The above image is one I suspect is AI generated, as I cannot find exact matches to it online. Nevertheless, it's a perfect candidate for testing. I ran the Stable Video Diffusion model locally with this image, and in just under an hour, had the following four-second clip.

This is shockingly good. While it's at a low frame rate now, as already mentioned, this is an in-development model that is not meant for general usage yet. I tried with my own photo, a photo of a train arriving in the mist.

Sadly, the result wasn't as good, though it was a more challenging photo for an AI to work with thanks to the fog.
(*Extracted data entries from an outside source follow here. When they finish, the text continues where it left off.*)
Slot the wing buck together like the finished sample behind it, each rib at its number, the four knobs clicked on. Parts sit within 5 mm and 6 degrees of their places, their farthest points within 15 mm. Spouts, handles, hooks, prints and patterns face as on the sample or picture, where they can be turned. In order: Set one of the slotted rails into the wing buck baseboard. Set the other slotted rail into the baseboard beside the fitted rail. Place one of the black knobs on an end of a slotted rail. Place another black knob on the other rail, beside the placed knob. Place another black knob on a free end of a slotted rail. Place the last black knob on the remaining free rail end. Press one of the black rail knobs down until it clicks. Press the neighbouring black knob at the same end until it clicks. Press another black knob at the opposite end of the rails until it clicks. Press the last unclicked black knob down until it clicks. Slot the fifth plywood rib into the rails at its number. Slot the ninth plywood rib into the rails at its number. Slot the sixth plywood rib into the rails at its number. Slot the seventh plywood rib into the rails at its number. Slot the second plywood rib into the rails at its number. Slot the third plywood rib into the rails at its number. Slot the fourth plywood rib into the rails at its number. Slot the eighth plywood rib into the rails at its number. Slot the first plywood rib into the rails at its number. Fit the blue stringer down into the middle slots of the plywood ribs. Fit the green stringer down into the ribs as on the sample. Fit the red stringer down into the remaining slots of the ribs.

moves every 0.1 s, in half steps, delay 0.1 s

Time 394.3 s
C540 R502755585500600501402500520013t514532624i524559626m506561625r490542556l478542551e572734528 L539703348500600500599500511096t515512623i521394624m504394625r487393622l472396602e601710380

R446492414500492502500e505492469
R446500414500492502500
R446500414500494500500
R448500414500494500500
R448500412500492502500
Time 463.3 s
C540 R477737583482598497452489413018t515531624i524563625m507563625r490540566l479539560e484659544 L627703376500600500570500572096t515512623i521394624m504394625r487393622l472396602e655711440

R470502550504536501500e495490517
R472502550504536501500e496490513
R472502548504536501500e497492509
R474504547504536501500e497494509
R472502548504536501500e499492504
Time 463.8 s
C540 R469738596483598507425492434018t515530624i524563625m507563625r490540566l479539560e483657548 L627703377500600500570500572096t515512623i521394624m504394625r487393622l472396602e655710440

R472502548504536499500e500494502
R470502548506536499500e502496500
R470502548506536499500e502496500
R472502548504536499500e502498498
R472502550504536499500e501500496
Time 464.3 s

Impressively, it still seemed to understand that the train was, well, a train. It just ended up moving over to the other train track. Still, though, this is beta software, and the results are impressive nonetheless.

The future of online media is being threatened

Stable Video Diffusion is just the start

Regardless of what you may think of how impressive this tech is, it's only the beginning. This is the first open-source model that people will undoubtedly take apart, improve upon, and possibly make use of with a lack of care for ethics. The future of online media is in danger, largely in thanks to AI video and images, and as they get better and better, there are far-reaching implications that will open multiple versions of Pandora's box over the next months and years.

As a computer scientist, the technology is so incredibly impressive that it boggles the mind, and the fast growth of the generative AI landscape is so, so impressive. However, as a person, this technology terrifies me.